Six mysteries of Jupiter’s Great Red Spot

NASA has published beautiful new pictures from humanity’s closest meeting with Jupiter’s splendid Great Red Spot. On July 11, the Juno spacecraft flew around 5,600 miles above the swirling maelstrom – so close that we were given an unparalleled view of the 10,000 mile-wide storm.

The pictures, rapidly processed by an army of talented citizen scientists, disclose the spiral of red clouds within the spot and the deep red, central “core” where the winds are the peaceful. We see unbelievable details, including networks of fuzzy clouds, swirls and eddies forming shadows – even fine waves at the edges of the spot.


But despite the fact that the spot is so familiar to most of us, there’s a lot that we still don’t comprehend about it. These new Juno observations may lastly start to undo its mysteries.

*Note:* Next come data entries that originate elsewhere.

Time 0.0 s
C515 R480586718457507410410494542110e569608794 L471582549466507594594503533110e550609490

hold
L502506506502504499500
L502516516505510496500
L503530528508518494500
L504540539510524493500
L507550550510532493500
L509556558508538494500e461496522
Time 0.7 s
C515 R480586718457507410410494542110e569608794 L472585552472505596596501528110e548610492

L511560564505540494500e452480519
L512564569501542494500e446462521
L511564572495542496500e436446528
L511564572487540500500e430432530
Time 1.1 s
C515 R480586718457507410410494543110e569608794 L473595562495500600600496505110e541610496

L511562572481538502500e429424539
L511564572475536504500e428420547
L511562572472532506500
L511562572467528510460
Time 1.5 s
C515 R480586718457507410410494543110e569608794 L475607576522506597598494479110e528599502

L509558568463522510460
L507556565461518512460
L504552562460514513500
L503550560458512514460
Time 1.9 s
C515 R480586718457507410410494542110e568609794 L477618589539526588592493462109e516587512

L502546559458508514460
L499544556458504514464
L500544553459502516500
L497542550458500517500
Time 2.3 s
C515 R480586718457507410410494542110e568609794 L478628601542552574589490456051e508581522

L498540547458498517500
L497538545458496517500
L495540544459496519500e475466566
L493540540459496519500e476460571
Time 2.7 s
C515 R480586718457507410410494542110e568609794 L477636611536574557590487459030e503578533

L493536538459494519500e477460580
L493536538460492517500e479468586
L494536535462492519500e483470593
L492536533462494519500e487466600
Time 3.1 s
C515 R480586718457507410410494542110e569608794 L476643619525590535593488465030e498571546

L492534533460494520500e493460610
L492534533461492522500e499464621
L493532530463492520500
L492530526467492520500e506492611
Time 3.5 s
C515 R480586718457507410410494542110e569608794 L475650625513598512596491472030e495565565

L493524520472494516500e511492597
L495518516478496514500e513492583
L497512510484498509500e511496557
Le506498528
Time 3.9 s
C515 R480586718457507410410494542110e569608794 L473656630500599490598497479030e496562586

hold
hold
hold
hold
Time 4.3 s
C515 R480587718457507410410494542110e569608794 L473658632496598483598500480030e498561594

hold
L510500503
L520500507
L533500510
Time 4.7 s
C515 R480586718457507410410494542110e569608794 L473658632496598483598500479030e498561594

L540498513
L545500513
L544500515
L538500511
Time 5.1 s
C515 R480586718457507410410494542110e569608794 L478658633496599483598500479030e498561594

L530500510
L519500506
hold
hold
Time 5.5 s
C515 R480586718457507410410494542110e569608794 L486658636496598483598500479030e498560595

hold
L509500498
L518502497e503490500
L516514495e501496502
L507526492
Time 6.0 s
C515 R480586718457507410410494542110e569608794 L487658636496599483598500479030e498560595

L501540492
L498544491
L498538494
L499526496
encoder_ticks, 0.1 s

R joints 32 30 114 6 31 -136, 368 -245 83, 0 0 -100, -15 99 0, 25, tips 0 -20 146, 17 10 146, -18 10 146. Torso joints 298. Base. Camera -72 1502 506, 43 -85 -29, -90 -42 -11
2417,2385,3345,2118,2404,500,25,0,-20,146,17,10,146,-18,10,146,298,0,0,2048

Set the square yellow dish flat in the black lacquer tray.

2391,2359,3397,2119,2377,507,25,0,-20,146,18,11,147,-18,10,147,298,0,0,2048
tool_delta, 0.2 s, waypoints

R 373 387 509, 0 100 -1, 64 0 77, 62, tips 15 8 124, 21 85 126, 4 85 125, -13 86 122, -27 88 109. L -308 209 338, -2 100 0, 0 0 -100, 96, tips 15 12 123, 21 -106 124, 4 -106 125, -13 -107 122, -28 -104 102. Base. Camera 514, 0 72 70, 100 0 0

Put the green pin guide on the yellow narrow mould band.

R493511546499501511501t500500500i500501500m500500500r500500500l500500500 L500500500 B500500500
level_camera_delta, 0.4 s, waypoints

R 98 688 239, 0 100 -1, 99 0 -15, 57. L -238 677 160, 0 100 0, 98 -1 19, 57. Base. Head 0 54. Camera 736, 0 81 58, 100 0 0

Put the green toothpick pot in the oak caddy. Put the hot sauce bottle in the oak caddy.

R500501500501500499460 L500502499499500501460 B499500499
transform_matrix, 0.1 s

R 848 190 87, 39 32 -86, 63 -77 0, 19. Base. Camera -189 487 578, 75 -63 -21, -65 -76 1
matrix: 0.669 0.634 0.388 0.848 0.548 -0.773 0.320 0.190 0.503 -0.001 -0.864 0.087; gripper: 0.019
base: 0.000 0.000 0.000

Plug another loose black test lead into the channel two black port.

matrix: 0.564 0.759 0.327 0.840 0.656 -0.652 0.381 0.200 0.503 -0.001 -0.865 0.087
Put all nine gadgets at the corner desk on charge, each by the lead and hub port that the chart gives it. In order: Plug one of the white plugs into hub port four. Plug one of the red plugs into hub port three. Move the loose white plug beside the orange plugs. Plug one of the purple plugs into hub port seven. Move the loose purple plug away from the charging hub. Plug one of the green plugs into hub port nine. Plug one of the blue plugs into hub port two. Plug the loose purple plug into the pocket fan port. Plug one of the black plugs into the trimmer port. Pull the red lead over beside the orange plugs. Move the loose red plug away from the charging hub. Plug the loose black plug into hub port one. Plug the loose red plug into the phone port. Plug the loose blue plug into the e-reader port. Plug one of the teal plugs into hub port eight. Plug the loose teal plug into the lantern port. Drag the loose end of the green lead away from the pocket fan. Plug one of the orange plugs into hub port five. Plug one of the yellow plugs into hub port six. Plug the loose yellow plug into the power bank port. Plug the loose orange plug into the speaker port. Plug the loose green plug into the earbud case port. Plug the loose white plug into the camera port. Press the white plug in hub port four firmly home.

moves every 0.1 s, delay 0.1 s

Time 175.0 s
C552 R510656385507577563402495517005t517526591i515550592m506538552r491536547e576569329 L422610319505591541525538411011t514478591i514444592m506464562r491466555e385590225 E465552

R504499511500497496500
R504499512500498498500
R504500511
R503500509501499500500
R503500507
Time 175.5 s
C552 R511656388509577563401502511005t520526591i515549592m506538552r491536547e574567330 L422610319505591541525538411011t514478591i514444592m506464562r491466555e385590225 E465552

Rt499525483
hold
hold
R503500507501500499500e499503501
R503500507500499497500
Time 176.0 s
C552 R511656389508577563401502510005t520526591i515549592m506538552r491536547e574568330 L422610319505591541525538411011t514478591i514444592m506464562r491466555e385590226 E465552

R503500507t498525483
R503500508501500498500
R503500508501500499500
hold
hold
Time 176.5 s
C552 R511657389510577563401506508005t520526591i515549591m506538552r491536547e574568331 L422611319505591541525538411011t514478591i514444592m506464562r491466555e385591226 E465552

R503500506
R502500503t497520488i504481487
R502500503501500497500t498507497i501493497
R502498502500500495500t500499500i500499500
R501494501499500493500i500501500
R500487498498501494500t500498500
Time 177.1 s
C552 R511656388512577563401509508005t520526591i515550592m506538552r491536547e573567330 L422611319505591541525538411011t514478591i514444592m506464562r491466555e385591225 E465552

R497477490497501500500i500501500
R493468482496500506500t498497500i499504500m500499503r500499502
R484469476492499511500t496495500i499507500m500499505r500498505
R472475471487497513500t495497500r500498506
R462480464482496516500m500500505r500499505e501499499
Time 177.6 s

1. How long has it been there?

The Great Red Spot is a long-lived, rotating vortex. Even Victorian-era astrophysicists delivered cautiously drawn pictures and explanations of the large red mark on Jupiter’s clouds. But it might have existed for even longer than that. Observations by 17th-century astrophysicists Robert Hooke and Giovanni Cassini propose a similar feature, so it might have been around for nearly four centuries – or longer. But what has kept it going for so many human lifetimes, and why is there no other vortex that comes near to matching it?



2. It’s shrinking, but is it dying?

We’ve known that the spot is lessening for many years, as the size measured by Earth-based and space-based observatories (comprising Hubble) has been pursued over time. Voyager measured a width of 15,534 miles in 1979, but that’s now reduced to as small as 9,942 miles only just wider than the 7,891 miles diameter of the Earth. But the shrinking has been neither constant nor uniform – the spot went through a period of quick shrinkage between 2012 and 2014, but has now seemed to stabilize at the new smaller size. Who knows whether we’ll ever see the death of the spot, or whether it will continue to be an everlasting fixture of Jupiter’s churning atmosphere.


3. What is fueling it?

The Great Red Spot rolls like a ball bearing between two of Jupiter’s prominent bands, whose atmospheric jet streams act as conveyor belts for minor storm clusters, eddies and vortices. Though if these storms are unfortunate enough to meet the Great Red Spot, they are consumed by it. Maybe these smaller vortices deliver the extra energy and angular momentum required (rotational energy locked up in orbital motion and spin) to endure the swirling maelstrom – but we can’t know for sure.

The mix of gases and clouds discovered within the spot also proposes there is a powerful upsurge (known as an upwelling) at the centre, which could be carrying heat upwards to sustain the vortex. The new high-resolution pictures show the core of the storm as a deep red color, with delicate detail that will teach us more about the dynamics within the heart of the spot.
  

4. How deep does it go?

If you were somehow capable of flying a balloon at the edge of the spinning storm, you’d be blown around the vortex in about 3.5 days. Yet, the Great Red Spot is not quite the same as a cyclone: there’s no ocean underneath to sustain the energy of it, and nobody really knows how far down it prolongs into the deep atmosphere. Is it just a feature in the upper clouds? Or could it be deep-rooted, dredging chemicals from Jupiter’s interior, which might clarify why it has been steady for so long. The new pictures, coupled with Juno’s microwave and gravity observations, could disclose, for the first time, how far down that spot really goes.

5. Why is it red?

In spite of decades of planetary exploration, we still don’t know how the gases in Jupiter’s cloud tops react to make the red coloring we see in the spot. For that matter, it’s not continuously red: sometimes it’ll fade to orange, or take on hues of salmon pink or rusty brown. These colors may be linked to sunlight breaking down the chemical bonds of materials dredged up by the upsurge in the storm. These chemically changed species might have compounds of sulphur, phosphorus and hydrocarbons, which could lead to the red colors. Juno’s suite of instruments, combined with these remarkable new pictures, might shed light on this mystery.

At the cloud tops, the Great Red Spot is cold since air is rising within the vortex, growing and cooling down. This cooling causes gases to condense to ices, producing a thick cloud cover high over the storm. Yet thermal infrared imaging discloses that the Great Red Spot has a warm heart. This warm area accords with the deepest red cloud colors shown in the recent images, and perhaps a stagnation of the winds. Is this the core of the vortex, telling us what the storm looks like at depth? If so, what are the temperatures like well below the clouds? Again, Juno’s microwave observations may well reveal the answer.